El 8 de octubre de 2017, con 29 años, al atardecer, el cineasta y novelista Hu Bo se encontró con un amigo para tomar un trago. Los dos pasaron la noche bebiendo y discutiendo asuntos como sus directores favoritos o uno de los personajes principales de Cien años de soledad, el Coronel Aureliano Buendía, un hombre tan azotado por el cúmulo de tragedias que llenan su vida que intenta suicidarse en busca del apagón existencial que la tumba proporciona. Cuatro días después, Hu fue hallado suspendido en el hueco de la escalera del bloque de pisos de Pekín donde vivía, colgado del cuello. Por eso resulta inevitable considerar An Elephant Sitting Still, la ópera prima que completó poco antes de morir y de cuyo estreno no llegó a ser testigo -la película se estrena por estos días en España- en el equivalente cinematográfico de una nota de suicidio.

Basada en uno de los relatos cortos recogidos en La enorme grieta, uno de los dos libros que Hu publicó con el seudónimo Hu Qian, An Elephant Sitting Still destila la rabia y desesperación de toda una generación de jóvenes chinos que pagan el precio de la brutal reconversión de su país al capitalismo. Transcurre en una ciudad azotada por la crisis económica en la que las escuelas están cerrando, las instituciones son corruptas y nadie está a salvo ni de la extorsión ni de actos espontáneos de violencia. A lo largo de casi cuatro horas de metraje observamos las humillaciones soportadas por un cuarteto de personajes que tratan de escapar de su miseria viajando al lugar donde, se dice, hay un elefante capaz de permanecer impasible ante el sufrimiento. Pero, vayan donde vayan, su vida no mejorará.

Alcohólico y deprimido

Hu estaba convencido de que el mundo sería siempre tal y como él lo veía cuando hizo la película, y cuando se mató; él mismo había declarado en una entrevista que «la vida se basa en escoger el tipo de pesares con los que quieres cargar», y tiene sentido preguntarse si habría sido capaz de crear una obra maestra como An Elephant Sitting Still de no haber pensado así. En una entrada en su blog, en julio del 2017, definió hacer cine como un acto de «humillación, desesperanza y desamparo; una broma». En otra, confesó dormir más de 10 horas al día. Su adicción a los videojuegos se había transformado en adicción al alcohol y, cuanto más bebía, más atrapado se sentía.

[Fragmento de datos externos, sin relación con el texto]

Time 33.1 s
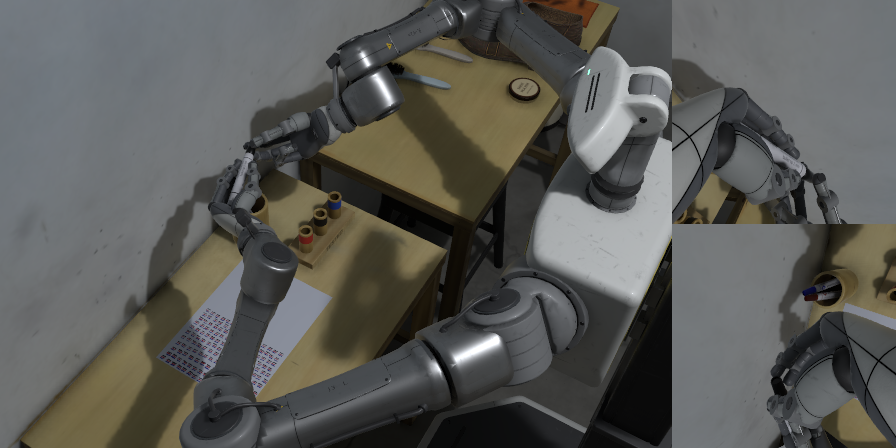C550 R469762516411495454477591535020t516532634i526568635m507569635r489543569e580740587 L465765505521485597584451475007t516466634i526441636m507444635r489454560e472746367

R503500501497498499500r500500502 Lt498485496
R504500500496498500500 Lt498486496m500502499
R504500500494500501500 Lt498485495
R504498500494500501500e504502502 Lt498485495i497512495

La gestación de su película había sido tormentosa. Los productores, Wang Xiaoshuai -también un reputado cineasta- y su esposa Liu Ye, le exigieron que redujera el metraje a un máximo de dos horas. Hu se resistió tanto como pudo pero finalmente accedió, y hacerlo lo sumió en la depresión. Poco después, durante un seminario de cine en Xining, tuvo ocasión de conocer a uno de sus ídolos, el húngaro Béla Tarr -cuya influencia queda patente en la película-, y aquel encuentro pareció ser beneficioso para su estado mental. De nuevo en Pekín empezó a trabajar en una nueva novela, e incluso logró financiación para su siguiente proyecto cinematográfico. Pero las disputas legales derivadas de su conflicto con Wang y Liu fueron demasiado para él.

Tras su muerte, en su ordenador se encontró un documento titulado La muerte de un joven director en el que se quejaba de que durante el rodaje la pareja había intentado sabotearlo y coartar su creatividad. Poco después, los productores finalmente cedieron los derechos de An Elephant Sitting Still a los padres de Hu, que la estrenaron con el metraje que su hijo había defendido. Durante el pasado Festival de Berlín, mientras recogía el premio otorgado a la película por la asociación de críticos FIPRESCI, la madre afirmó: «Me siento feliz y triste por estar hoy aquí; triste, porque Hu murió por un elefante; feliz, porque el elefante está aquí con ustedes».

La historia de Hu Bo provocó un encendido debate en el seno de la industria cinematográfica china, que en los últimos años ha pasado de estar a expensas de los caprichosos dictados del sistema estatal de censura a someterse a la dictadura de la taquilla. Hoy es internacionalmente reconocido como autor de una de las mejores películas de lo que va de siglo. Es inevitable preguntarse por las que podría haber llegado a hacer.